Опер берет мою бумагу, встает и выходит. Я опять остаюсь один.
Минуты
Я вхожу в камеру, молча подхожу к своей шконке, взбираюсь на нее и ложусь на спину, закинув руки за голову. Вопросов никаких мне никто не задает. (Ну, естественно! Кто же осмелится сам меня о чем-то спросить? Обратиться с вопросом к самому Вельзевулу! Это мне уже знакомо.)
Так проходит примерно полчаса. В камере все занимаются своими делами, разговаривают между собой и старательно меня не замечают. Не беспокоят.

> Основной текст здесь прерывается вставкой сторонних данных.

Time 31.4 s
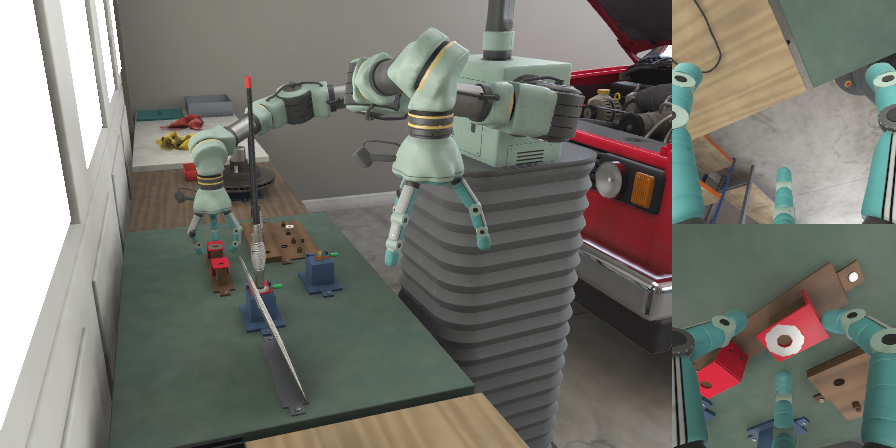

Снова раздается знакомый стук.
— На букву М!
Кто-то подходит к двери.
— Да нет, другой. Который наверху лежит!
(Ого! Быстро же я здесь завоевываю популярность!)
Подхожу к двери.
— На вызов! Прямо сейчас.
— Пошли. Я готов.
Выходим. Знакомый коридор, знакомый кабинет. Хотя нет, кажется, другой. Впрочем, все они здесь одинаковые. Жучками-микрофонами понапичканные.

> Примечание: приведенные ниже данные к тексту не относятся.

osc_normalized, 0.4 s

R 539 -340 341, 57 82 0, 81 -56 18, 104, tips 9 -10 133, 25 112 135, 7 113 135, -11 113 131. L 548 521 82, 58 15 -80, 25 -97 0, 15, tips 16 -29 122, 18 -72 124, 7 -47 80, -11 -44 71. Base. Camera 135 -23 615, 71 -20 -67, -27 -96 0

Из-за стола навстречу мне поднимается какой-то моложавый подполковник.
— Здравствуйте, я начальник следственного изолятора.
(О! Сам хозяин!)
— Так какие у Вас проблемы?
— В заявлении все написано.
— Но зачем Вы это делаете?
— Послушайте, все Вы прекрасно понимаете. И Вы, и я.
— Да, я все понимаю.
— Вот и действуйте по закону!
— Хорошо. Мы Вас сейчас на время голодовки переведем в одноместную камеру…
(О-о! Прекрасно!)
… Но имейте в виду. Если у Вас начнутся проблемы со здоровьем, мы будем вынуждены проводить принудительное кормление. Ну, Вы знаете, наверное, как это делается. Вводится специальная кишка. Через рот или через нос. Умереть мы Вам все равно не дадим.
— Посмотрим.
— И зря Вы все-таки это делаете. Здоровье только гробите. Ничего Вы этим не добьетесь.
— Посмотрим.
На этом мы и расстались. Я возвращаюсь в камеру и начинаю укладываться. Сокамерники переглядываются растерянно некоторое время, потом один нерешительно спрашивает:
— А чего ты?
— Меня с вещами заказали.
— С вещами?
— Да.
Длинная пауза.
— Ну, давай, мы тебе продукты соберем.
— Не надо. Я сухую голодовку объявил.
(Черт! До чего все эти разговоры противны! Как будто хвастаюсь.)
Все ошеломленно молчат.
— Зачем?
— Хочу, чтобы меня назад, на Матроску вернули.
— Возьми меня с собой! — неожиданно просит знакомый мне уже армянского вида парень.
(«Возьми меня с собой, Иван Царевич! Я тебе пригожусь», — мелькает у меня в голове. Впрочем, там, кажется, не «возьми», а «не стреляй» было. Ну, не важно.)
— … Я с тобой куда угодно поеду. Мы вместе таких дел замутим!